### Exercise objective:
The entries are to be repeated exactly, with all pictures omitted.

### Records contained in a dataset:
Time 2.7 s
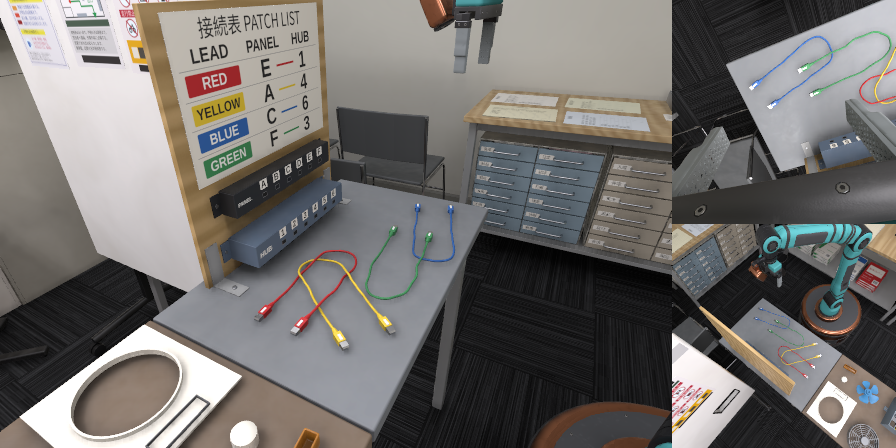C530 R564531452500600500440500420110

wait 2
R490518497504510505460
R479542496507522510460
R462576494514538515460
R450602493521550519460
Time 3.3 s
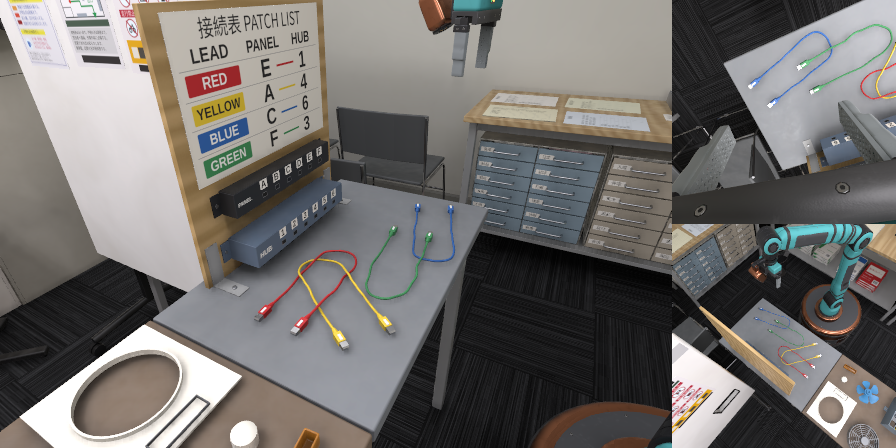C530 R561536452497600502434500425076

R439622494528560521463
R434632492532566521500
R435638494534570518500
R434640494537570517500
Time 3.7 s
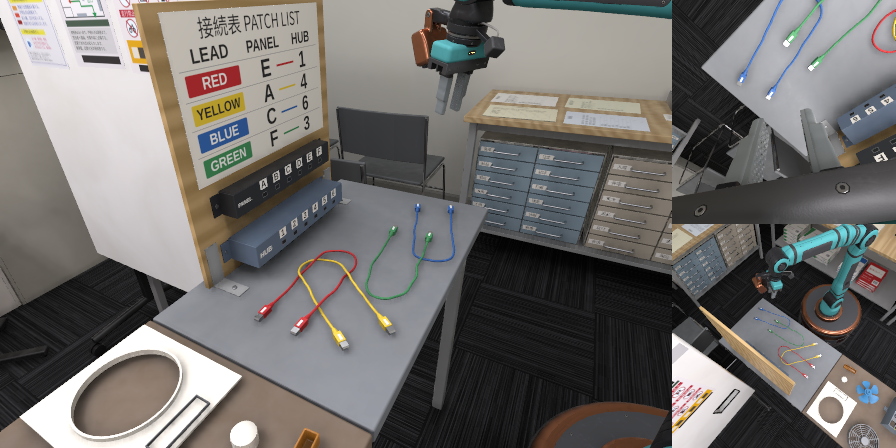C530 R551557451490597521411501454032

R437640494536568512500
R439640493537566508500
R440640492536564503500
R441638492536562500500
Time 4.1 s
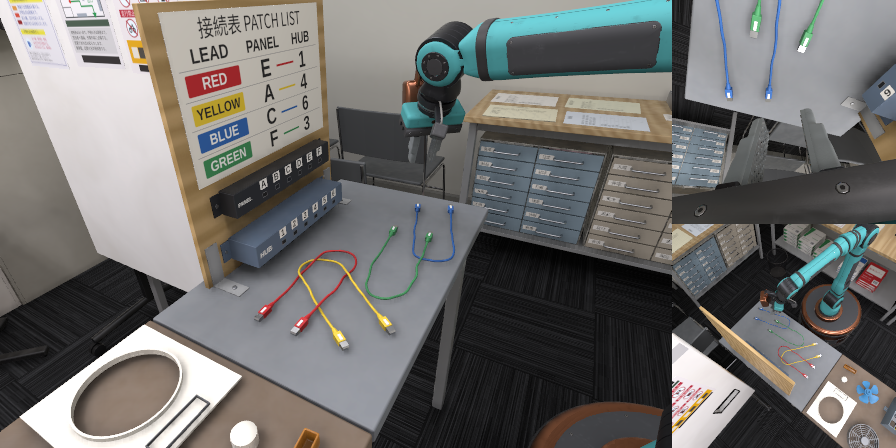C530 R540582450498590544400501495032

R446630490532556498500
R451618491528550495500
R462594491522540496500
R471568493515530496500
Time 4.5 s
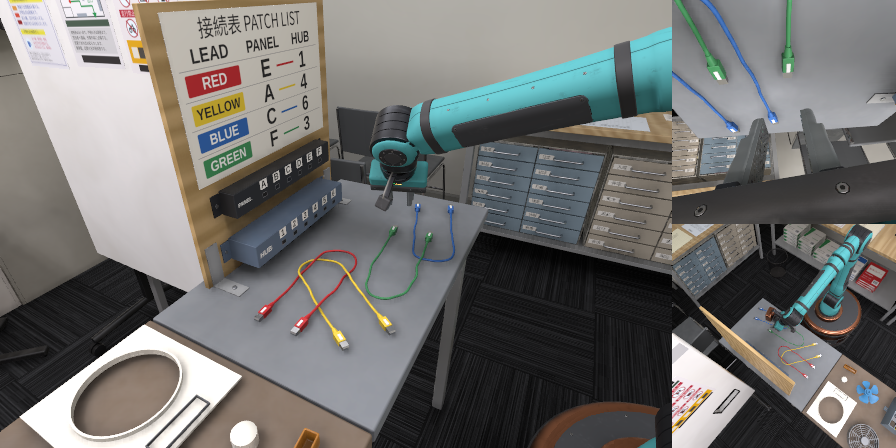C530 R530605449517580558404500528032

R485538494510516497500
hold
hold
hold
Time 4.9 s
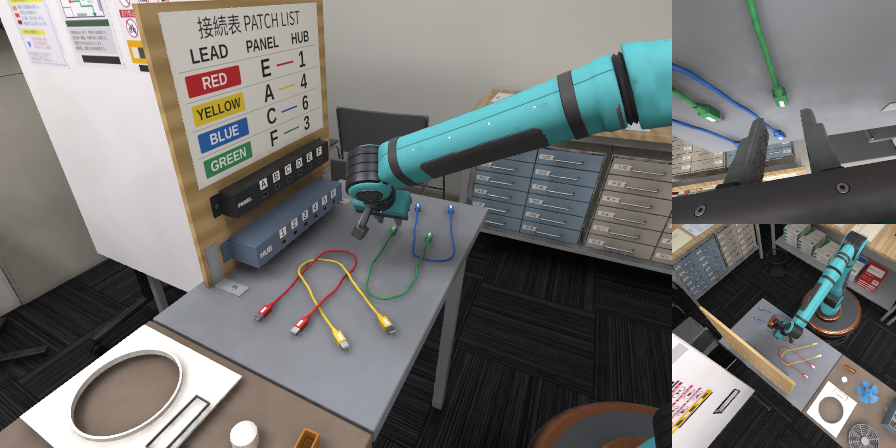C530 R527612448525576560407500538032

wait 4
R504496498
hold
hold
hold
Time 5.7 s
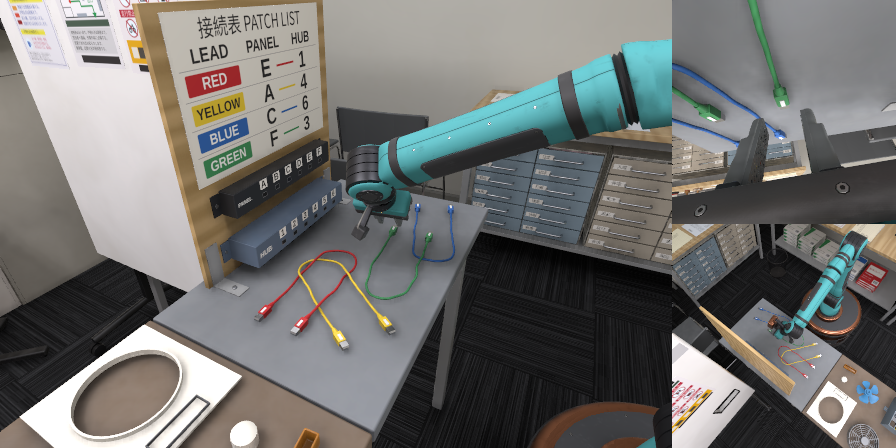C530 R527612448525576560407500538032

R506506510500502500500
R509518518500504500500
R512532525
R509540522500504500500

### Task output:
Time 2.7 s
C530 R564531452500600500440500420110

wait 2
R490518497504510505460
R479542496507522510460
R462576494514538515460
R450602493521550519460
Time 3.3 s
C530 R561536452497600502434500425076

R439622494528560521463
R434632492532566521500
R435638494534570518500
R434640494537570517500
Time 3.7 s
C530 R551557451490597521411501454032

R437640494536568512500
R439640493537566508500
R440640492536564503500
R441638492536562500500
Time 4.1 s
C530 R540582450498590544400501495032

R446630490532556498500
R451618491528550495500
R462594491522540496500
R471568493515530496500
Time 4.5 s
C530 R530605449517580558404500528032

R485538494510516497500
hold
hold
hold
Time 4.9 s
C530 R527612448525576560407500538032

wait 4
R504496498
hold
hold
hold
Time 5.7 s
C530 R527612448525576560407500538032

R506506510500502500500
R509518518500504500500
R512532525
R509540522500504500500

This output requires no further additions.